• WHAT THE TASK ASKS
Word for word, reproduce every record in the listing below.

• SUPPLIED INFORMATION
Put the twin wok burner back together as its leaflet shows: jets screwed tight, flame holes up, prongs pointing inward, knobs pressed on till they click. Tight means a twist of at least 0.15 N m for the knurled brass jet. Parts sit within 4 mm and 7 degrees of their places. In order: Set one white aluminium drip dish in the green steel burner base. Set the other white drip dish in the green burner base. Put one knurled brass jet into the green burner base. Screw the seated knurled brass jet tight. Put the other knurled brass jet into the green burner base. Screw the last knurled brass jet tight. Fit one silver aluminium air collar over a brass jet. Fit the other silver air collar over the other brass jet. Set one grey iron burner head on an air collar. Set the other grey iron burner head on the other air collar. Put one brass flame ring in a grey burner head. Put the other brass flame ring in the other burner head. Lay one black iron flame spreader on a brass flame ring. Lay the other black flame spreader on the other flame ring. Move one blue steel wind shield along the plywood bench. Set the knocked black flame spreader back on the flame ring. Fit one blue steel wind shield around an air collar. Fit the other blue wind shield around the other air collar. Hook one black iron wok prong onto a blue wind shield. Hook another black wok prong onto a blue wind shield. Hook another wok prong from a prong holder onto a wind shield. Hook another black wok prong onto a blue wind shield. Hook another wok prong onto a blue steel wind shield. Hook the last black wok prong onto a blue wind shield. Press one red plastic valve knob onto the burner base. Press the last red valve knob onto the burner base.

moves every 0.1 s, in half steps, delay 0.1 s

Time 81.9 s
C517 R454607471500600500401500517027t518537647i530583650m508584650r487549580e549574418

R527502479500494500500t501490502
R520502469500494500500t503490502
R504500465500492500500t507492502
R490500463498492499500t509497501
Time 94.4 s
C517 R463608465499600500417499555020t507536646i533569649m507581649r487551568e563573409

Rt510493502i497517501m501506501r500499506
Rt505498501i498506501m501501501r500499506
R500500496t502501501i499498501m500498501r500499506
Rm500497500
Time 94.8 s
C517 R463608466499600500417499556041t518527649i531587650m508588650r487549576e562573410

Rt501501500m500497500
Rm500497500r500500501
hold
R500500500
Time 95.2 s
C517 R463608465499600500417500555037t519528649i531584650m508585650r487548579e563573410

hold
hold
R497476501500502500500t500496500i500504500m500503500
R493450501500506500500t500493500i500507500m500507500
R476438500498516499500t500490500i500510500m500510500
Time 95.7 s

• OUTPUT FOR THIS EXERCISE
Put the twin wok burner back together as its leaflet shows: jets screwed tight, flame holes up, prongs pointing inward, knobs pressed on till they click. Tight means a twist of at least 0.15 N m for the knurled brass jet. Parts sit within 4 mm and 7 degrees of their places. In order: Set one white aluminium drip dish in the green steel burner base. Set the other white drip dish in the green burner base. Put one knurled brass jet into the green burner base. Screw the seated knurled brass jet tight. Put the other knurled brass jet into the green burner base. Screw the last knurled brass jet tight. Fit one silver aluminium air collar over a brass jet. Fit the other silver air collar over the other brass jet. Set one grey iron burner head on an air collar. Set the other grey iron burner head on the other air collar. Put one brass flame ring in a grey burner head. Put the other brass flame ring in the other burner head. Lay one black iron flame spreader on a brass flame ring. Lay the other black flame spreader on the other flame ring. Move one blue steel wind shield along the plywood bench. Set the knocked black flame spreader back on the flame ring. Fit one blue steel wind shield around an air collar. Fit the other blue wind shield around the other air collar. Hook one black iron wok prong onto a blue wind shield. Hook another black wok prong onto a blue wind shield. Hook another wok prong from a prong holder onto a wind shield. Hook another black wok prong onto a blue wind shield. Hook another wok prong onto a blue steel wind shield. Hook the last black wok prong onto a blue wind shield. Press one red plastic valve knob onto the burner base. Press the last red valve knob onto the burner base.

moves every 0.1 s, in half steps, delay 0.1 s

Time 81.9 s
C517 R454607471500600500401500517027t518537647i530583650m508584650r487549580e549574418

R527502479500494500500t501490502
R520502469500494500500t503490502
R504500465500492500500t507492502
R490500463498492499500t509497501
Time 94.4 s
C517 R463608465499600500417499555020t507536646i533569649m507581649r487551568e563573409

Rt510493502i497517501m501506501r500499506
Rt505498501i498506501m501501501r500499506
R500500496t502501501i499498501m500498501r500499506
Rm500497500
Time 94.8 s
C517 R463608466499600500417499556041t518527649i531587650m508588650r487549576e562573410

Rt501501500m500497500
Rm500497500r500500501
hold
R500500500
Time 95.2 s
C517 R463608465499600500417500555037t519528649i531584650m508585650r487548579e563573410

hold
hold
R497476501500502500500t500496500i500504500m500503500
R493450501500506500500t500493500i500507500m500507500
R476438500498516499500t500490500i500510500m500510500
Time 95.7 s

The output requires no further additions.